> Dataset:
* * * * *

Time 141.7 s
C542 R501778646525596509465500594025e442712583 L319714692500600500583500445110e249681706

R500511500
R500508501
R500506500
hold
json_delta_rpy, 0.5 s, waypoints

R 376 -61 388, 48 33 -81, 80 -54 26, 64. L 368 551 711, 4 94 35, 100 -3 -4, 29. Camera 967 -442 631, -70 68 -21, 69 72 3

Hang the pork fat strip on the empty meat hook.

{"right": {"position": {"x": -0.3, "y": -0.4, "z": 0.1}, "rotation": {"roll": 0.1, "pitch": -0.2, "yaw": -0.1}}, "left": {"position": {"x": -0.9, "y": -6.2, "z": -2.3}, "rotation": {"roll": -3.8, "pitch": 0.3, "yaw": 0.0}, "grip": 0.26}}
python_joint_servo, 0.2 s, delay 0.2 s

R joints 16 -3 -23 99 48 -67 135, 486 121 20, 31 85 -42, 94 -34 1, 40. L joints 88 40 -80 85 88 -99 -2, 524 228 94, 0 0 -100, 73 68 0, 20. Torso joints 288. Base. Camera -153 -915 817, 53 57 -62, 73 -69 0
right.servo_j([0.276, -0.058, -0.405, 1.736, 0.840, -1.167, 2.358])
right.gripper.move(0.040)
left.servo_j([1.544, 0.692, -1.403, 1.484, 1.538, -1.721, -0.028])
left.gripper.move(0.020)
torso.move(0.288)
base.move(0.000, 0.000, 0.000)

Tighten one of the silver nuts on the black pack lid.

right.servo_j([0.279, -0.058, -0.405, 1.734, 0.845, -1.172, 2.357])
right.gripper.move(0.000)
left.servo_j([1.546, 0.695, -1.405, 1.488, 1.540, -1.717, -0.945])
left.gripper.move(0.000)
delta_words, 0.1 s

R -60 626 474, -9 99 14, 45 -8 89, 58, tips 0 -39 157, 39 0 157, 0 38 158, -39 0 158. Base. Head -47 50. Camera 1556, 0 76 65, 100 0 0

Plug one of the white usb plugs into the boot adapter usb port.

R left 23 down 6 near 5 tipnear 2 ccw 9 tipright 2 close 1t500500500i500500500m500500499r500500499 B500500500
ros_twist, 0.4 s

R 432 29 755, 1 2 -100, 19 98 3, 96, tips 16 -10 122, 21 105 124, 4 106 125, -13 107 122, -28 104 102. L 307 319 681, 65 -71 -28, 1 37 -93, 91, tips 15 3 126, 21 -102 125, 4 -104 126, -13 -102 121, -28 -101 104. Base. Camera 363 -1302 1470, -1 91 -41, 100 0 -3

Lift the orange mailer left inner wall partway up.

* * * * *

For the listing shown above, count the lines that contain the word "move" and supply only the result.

6